Nut upsuser - Jun 2018 - upsmon Can not initialize SSL context (letsencrypt) #563

Hello all.


Thx for the log-tip.


It was a access right violation on /etc.../letsencrypt/....cert . The folder was
own by root:root

Had to create a group nutusers including root and my nut users. After that, had
to change the chmod for the folder from 755 to 775


Now, running upsc -l

Init SSL without certificate database
850PRO

Witch is better. But still problématic wuth the init ssl database warning.
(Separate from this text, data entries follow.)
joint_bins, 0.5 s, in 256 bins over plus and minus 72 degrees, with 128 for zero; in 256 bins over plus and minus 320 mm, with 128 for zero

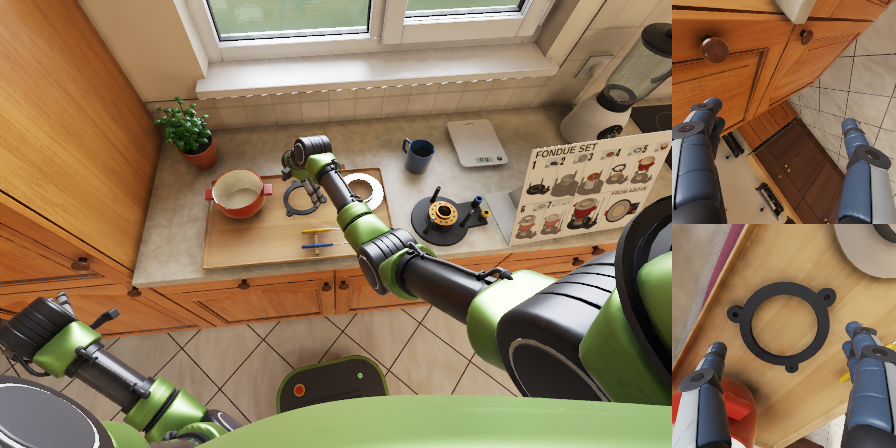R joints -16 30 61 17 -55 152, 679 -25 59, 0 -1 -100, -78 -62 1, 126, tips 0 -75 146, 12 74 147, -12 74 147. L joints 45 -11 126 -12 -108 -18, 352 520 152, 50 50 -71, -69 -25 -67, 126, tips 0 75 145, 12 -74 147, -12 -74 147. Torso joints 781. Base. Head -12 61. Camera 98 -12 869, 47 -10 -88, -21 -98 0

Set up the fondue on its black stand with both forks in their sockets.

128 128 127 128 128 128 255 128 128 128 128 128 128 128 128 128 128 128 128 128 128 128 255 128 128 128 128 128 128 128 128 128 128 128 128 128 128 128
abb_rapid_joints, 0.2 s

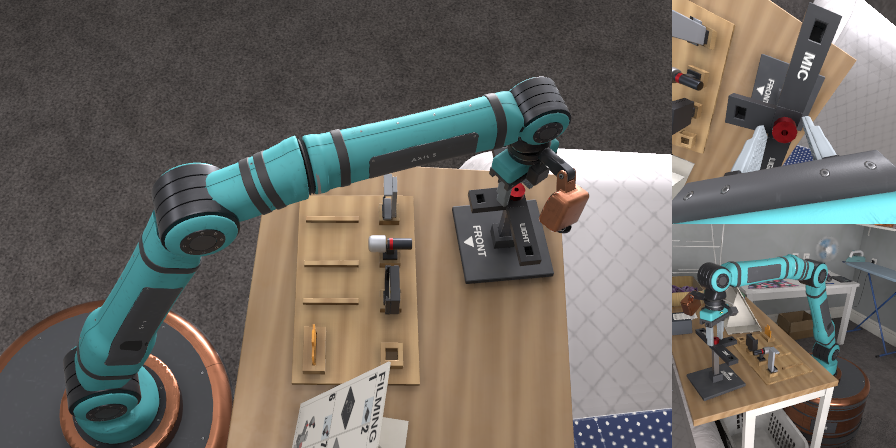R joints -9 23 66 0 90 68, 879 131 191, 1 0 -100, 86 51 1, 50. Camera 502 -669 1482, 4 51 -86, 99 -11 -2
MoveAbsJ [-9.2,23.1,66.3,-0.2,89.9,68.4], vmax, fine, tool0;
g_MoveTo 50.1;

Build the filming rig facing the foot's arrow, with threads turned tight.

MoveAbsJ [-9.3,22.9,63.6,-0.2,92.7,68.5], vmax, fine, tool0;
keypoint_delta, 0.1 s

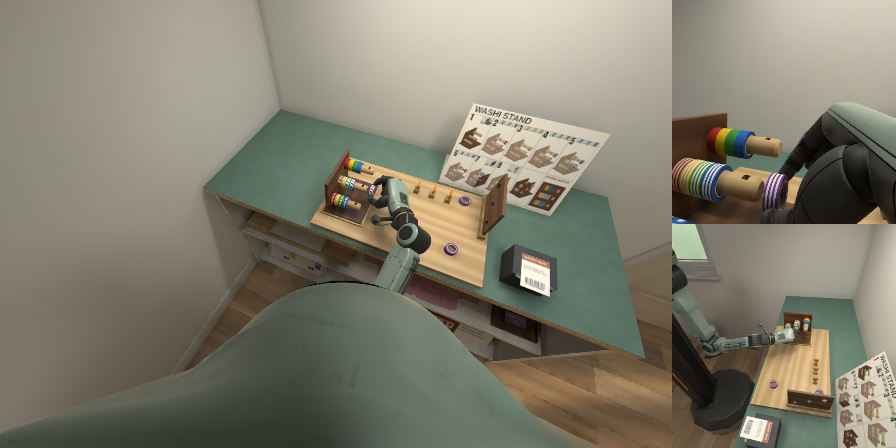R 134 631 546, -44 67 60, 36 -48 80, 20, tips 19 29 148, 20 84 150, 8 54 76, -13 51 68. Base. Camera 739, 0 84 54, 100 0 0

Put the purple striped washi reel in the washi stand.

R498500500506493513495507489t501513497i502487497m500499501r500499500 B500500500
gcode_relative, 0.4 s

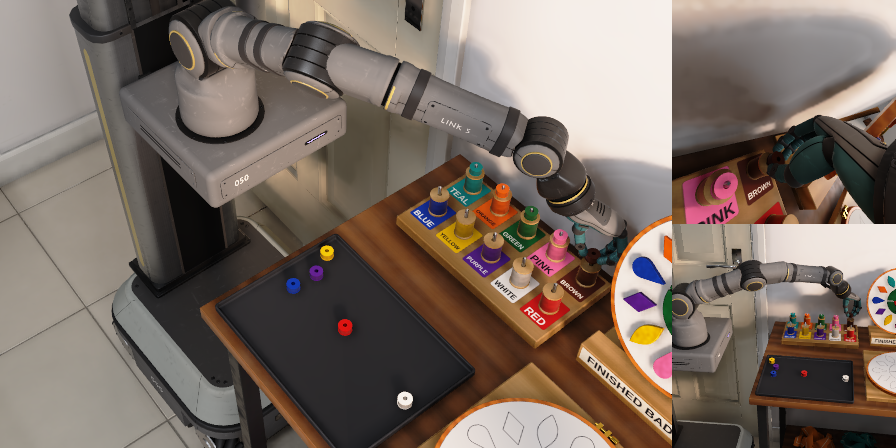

________________________________
De : Nut-upsuser <nut-upsuser-bounces+tech=rkn.ovh at
alioth-lists.debian.net> de la part de Roger Price <roger at
rogerprice.org>
Envoyé : lundi 25 juin 2018 16:54
À : nut-upsuser Mailing List
Objet : Re: [Nut-upsuser] upsmon Can not initialize SSL context (letsencrypt)
#563

On Tue, 19 Jun 2018, tech wrote:
> Jun 19 16:34:55 REDACTED upsmon[7389]: Can not initialize SSL context
> I am lost. Comments and Help welcome.
It's only a comment, but, this message comes from NUT program netssl.c

                 status = NSS_NoDB_Init(NULL);
         if (status != SECSuccess) {
                 upslogx(LOG_ERR, "Can not initialize SSL context");
                 nss_error("upscli_init / NSS_[NoDB]_Init");
                 return;
         }

which does not call PR_GetError to retrieve the error code when NSS_NoDB_Init
fails.  To find out more, you could add the PR_GetError call, complete the error
message, recompile, re-install and try again.

Roger

_______________________________________________
Nut-upsuser mailing list
Nut-upsuser at alioth-lists.debian.net
https://alioth-lists.debian.net/cgi-bin/mailman/listinfo/nut-upsuser
-------------- next part --------------
An HTML attachment was scrubbed...
URL:
<http://alioth-lists.debian.net/pipermail/nut-upsuser/attachments/20180627/7ee19f4f/attachment.html>

On Wed, 27 Jun 2018, tech wrote:
> It was a access right violation on /etc.../letsencrypt/....cert . The
folder was own by root:root  
> Had to create a group nutusers including root and my nut users. After that,
had to change the chmod for the folder from 755 to 775
> 
> Now, running upsc -l
> 
> Init SSL without certificate database
> 850PRO
> 
> Witch is better. But still problématic wuth the init ssl database warning.
Without using SSL certificates, command "upsc -l" always gives me the
STDERR
message "Init SSL without certificate database". It means that the
client cannot
find the certificate, and is falling back to plaintext transmission of the 
password.  Perhaps this is not what you need.

Roger

On Jun 28, 2018, at 4:30 AM, Roger Price <roger at rogerprice.org>
wrote:
> 
> On Wed, 27 Jun 2018, tech wrote:
> 
>> It was a access right violation on /etc.../letsencrypt/....cert . The
folder was own by root:root
>> Had to create a group nutusers including root and my nut users. After
that, had to change the chmod for the folder from 755 to 775
>> Now, running upsc -l
>> Init SSL without certificate database
>> 850PRO
>> Witch is better. But still problématic wuth the init ssl database
warning.
> 
> Without using SSL certificates, command "upsc -l" always gives me
the STDERR message "Init SSL without certificate database". It means
that the client cannot find the certificate, and is falling back to plaintext
transmission of the password.  Perhaps this is not what you need.
upsc does not send a password when querying an UPS (or listing them with
"-l"). For upsmon, you can select (via FORCESSL) whether it will fall
back to plaintext if it cannot establish a SSL session.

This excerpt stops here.